By: Michelle Lindfors

It takes a whole village to raise our children,
It takes a whole village to raise one child.
We all everyone must share the burden,
We all everyone will share the joy.

A cartoon in this week’s New Yorker magazine features a hapless father buying his young daughter a helmet so she can ride her scooter. He tells the salesman, “I need something sturdy enough to withstand the scrutiny of other parents.”

Indeed, raising a child today can be a competitive sport with constant comparison and one-upmanship. At the times when all is going well with the raising of a child, parents humble-brag about everything from the child’s APGAR score (this is a test given moments after birth to measure a newborn’s well-being), to first steps, to soccer prowess, to math wizardry, to piano prodigy-ness, to SAT scores, college admissions, and on and on. Parents wrongly think that the child’s success is due solely to their efforts and sacrifice and talent. They forget that their children are God’s children, on loan to them to nurture and to guide and to ultimately make them His followers.
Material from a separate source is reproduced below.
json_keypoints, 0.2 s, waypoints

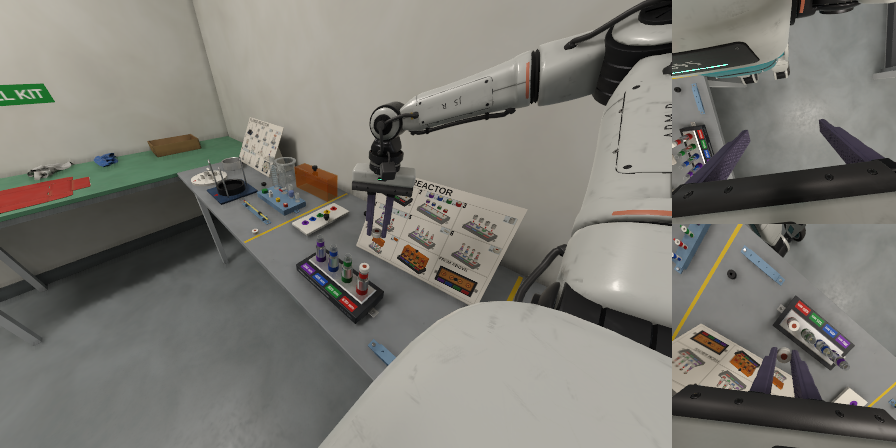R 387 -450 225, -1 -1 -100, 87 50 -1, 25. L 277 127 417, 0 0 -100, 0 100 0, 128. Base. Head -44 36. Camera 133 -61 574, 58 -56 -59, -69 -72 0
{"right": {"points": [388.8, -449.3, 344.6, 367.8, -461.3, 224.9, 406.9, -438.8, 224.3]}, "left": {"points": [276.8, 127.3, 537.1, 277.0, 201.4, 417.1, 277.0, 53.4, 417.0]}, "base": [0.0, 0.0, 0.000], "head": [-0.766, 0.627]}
Conversely, when all is not well, our culture sends that same false message that every child is the sole responsibility of his or her parents, and that the rest of us are off the hook. If we hear a baby screeching on an airplane, we give the parents a tsk-tsk death stare; if a world-class tantrum is on display on aisle nine near the cake mixes, we roll our eyes and hightail it to the bananas. And when the children who are not faring well are older, we nod our head and commiserate, but privately we shake our heads and wonder what those parents did wrong.

God’s message on families, encapsulated in the African proverb we will sing about on Sunday, though, is refreshingly countercultural. We are all on the hook. What a beautiful vision of child-raising this song extols: It takes a whole village to raise one child. Singing this song is reminiscent of the lovely part of our baptismal liturgy when the congregation stands and promises to tell the child the story of Jesus and to nurture the child’s faith. We’re all in this together.
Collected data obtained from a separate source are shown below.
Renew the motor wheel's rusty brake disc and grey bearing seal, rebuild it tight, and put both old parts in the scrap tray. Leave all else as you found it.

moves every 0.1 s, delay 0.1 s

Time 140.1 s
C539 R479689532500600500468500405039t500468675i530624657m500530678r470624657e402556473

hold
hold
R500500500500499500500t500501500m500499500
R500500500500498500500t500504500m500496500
Like many others in the Chancel Choir, my husband Jon and I are raising our children at Trinity and we are so grateful to be a part of this particular Christian community that assists parents at every age and stage of the lives of their children. Being a parent at Trinity is to be a part of a caring, creative, committed village. Our children have been “raised” by Sunday school teachers, VBS small group leaders, choir directors, Gopher Gulch teen volunteers, Happy Birthday Jesus party craft table leaders, Forest Home summer camp bus drivers, youth pastors and, indeed, just the random smiling adults who exclaim, “Wow, you are sure growing up!” to our kids as they make their way across the patio to grab a doughnut on a Sunday morning.
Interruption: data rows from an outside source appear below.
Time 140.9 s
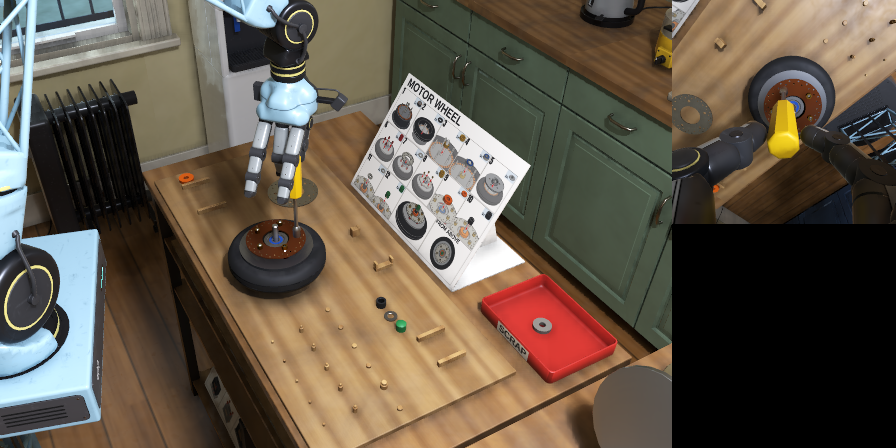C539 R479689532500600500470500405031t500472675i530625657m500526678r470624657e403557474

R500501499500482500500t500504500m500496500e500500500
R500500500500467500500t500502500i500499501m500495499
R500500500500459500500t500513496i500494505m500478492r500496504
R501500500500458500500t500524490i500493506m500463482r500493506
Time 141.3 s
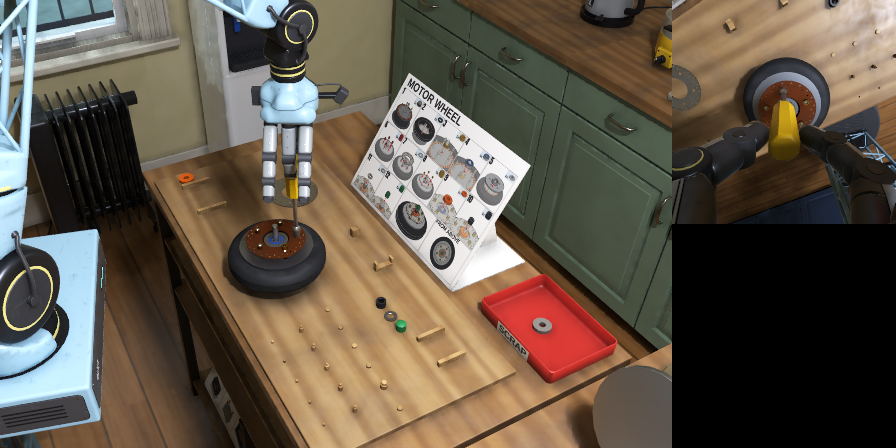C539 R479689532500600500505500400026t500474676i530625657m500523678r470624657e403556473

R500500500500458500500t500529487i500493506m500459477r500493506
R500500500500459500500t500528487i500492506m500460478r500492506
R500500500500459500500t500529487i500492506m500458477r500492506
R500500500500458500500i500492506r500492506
Sunday’s anthem also acknowledges that this business of raising a child is, paradoxically, both a burden and a joy. God’s vision for families is that we lift up the parents with help and prayer when they struggle and that we wholeheartedly celebrate with them when they rejoice. Praise God for this vision of the church!

In her notes at the end of the piece, the composer Joan Szymko states that in writing the song she wished to convey the cultural meaning behind this West African proverb. She says that in the second part of the piece, each voice part has its own unique role, and, when all four parts are combined, a “truly joyful spirit arise[s].” Singing this part of the song makes my heart smile, as I envision the whole body of Christ, the whole village, coming together in exuberant dance. The solo at the beginning of the piece proclaims the proverb, but it is the energetic middle that embodies the message of the anthem: we are many, yet we are one.

Dear Heavenly Father,
We thank you for your wisdom that shines through this proverb, and we thank you that we are blessed here at Trinity with a loving and faithful community to help us raise our children. Bless those among us who are raising children right now—give them the energy, courage, humor, and creativity needed to bring them up to be your devoted followers. Help us all see families around us with your eyes and prompt us to lend a hand in the raising of their children.
Inspire us to keep our baptismal promises to all the children at Trinity and, indeed, may this promise extend to all the children of the world. The more we believe that it takes a whole village to raise one child and live out this proverb, the closer your kingdom is to us here on Earth. May it be so, Lord.